Розамунда, обхватив колени руками, тихо покачивалась в такт своим мыслям.

— Ты видел прошлой зимой пьесу Фредерика Дейна «Викторина»?

— Вообще-то да. Только я не понимаю, как это связано с моими проблемами. — Джон заметно нервничал.

— Скоро узнаешь. И каково было твое впечатление?

— О, даже не знаю, что тебе сказать. — Он нахмурился, как будто пытался что-то вспомнить. — Сначала все было вроде ничего, но к концу первого действия мне показалось... — Он глубоко задумался, восстанавливая в памяти подробности того вечера.

— Да? — Розамунда решила напомнить о себе.

— Так или иначе, у меня сложилось впечатление, что в пьесе отсутствует что-то очень важное, — признался он наконец. — То, что делает художественное произведение ярким, рельефным, реалистичным. Спектакль получился скучным, схематичным.

— Точно, я так же тогда подумала, — кивнула Розамунда. — И решила еще раз перечитать книгу, на основе которой была создана пьеса. Книга просто великолепна! Мое первоначальное впечатление не изменилось!

Джон насторожился, а девушка, затаив дыхание, ждала, что он скажет.

— На что ты намекаешь, Розамунда? — спросил Джон, напряженно вглядываясь в лицо девушки.

— Я хочу сказать, что не всегда на основе первоклассной книги можно создать хорошую пьесу, — медленно произнесла девушка, четко выговаривая каждое слово. Джон должен уловить ее мысль. — Автор имеет больше возможностей воплотить свой творческий замысел именно в литературном произведении, а не в сценическом. Когда я вновь прочитала «Викторину», то поняла, что произошло. Из книги была заимствована лишь основа сюжета, выхолощенное произведение моментально лишилось яркой выразительности, живого содержания, — подробно изложила свое мнение Розамунда.

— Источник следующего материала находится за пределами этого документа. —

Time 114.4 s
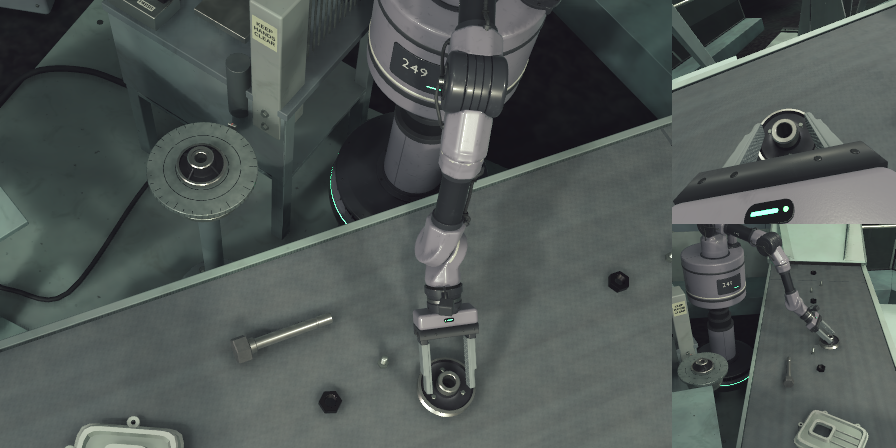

— Так ты думаешь, что я... — задумчиво протянул Джон.

— О, я не настолько самонадеянна, чтобы давать тебе советы. Но может быть, тебе стоит подумать о создании книги, а не пьесы?

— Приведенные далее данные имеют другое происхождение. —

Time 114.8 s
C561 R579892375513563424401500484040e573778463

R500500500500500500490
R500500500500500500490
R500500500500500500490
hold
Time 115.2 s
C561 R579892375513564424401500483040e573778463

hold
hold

Джон невероятно долго хранил молчание. Розамунда не смела взглянуть на него, решив, что вела себя глупо и несдержанно.

Внезапно Джон поднялся и, схватив девушку за плечи, рывком заставил ее тоже встать. Несколько мгновений молодые люди стояли лицом к лицу, крепко держась за руки. Потом он склонился к ней и нежно поцеловал в губы.

— Умница! — бросил он и, не проронив больше ни звука, исчез в гостиной.

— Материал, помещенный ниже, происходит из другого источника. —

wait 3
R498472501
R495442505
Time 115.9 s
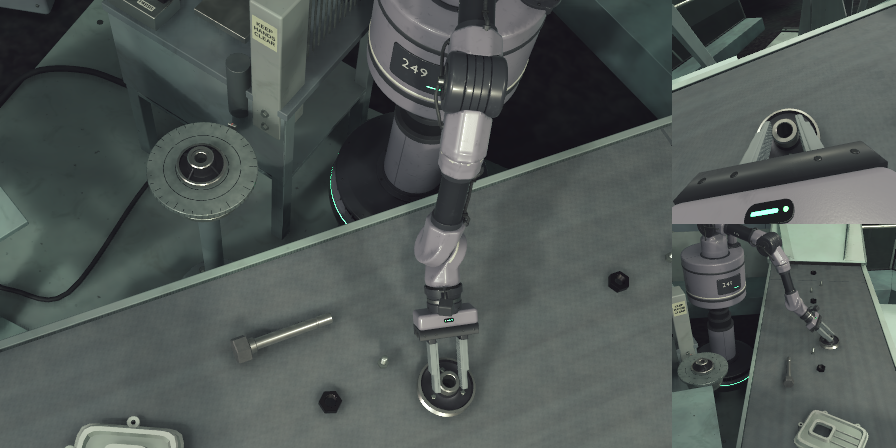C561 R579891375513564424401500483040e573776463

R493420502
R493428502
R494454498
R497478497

Розамунда проводила его взглядом, мечтательно прикасаясь пальцами к губам, на которых все еще горел его поцелуй. Стряхнув с себя блаженное оцепенение, она отнесла посуду и остатки еды на кухню, навела там порядок и на цыпочках подошла к двери в гостиную. Предосторожности были излишни. Джон находился в состоянии творческого транса — ничто не могло ему помешать. Он собрал в аккуратную стопку разбросанные страницы рукописи и, изредка просматривая их, стучал и стучал на пишущей машинке с такой одержимостью, как будто от этого зависела его жизнь.

Скорее всего, так оно и было, подумала Розамунда. Творческое начало в Джоне требовало реализации, без этого он не смог бы жить полной, насыщенной жизнью. А девушка мечтала, чтобы он максимально раскрыл себя. На душе у нее было тепло и радостно оттого, что судьба этого человека решалась не без ее скромного участия.

Розамунду переполняло чувство восторга и полного удовлетворения. Долго думать о природе столь странных эмоций не пришлось. Сердце подсказывало ей — это любовь. Любовь, которая никогда не умрет.

— Нет, я ничего существенного не выяснил, — уныло признался доктор Роб. — Не помогла даже дата рождения, которую ты для меня узнала. Кстати, как это тебе удалось? Ты ведь не стала выспрашивать у самой Розамунды?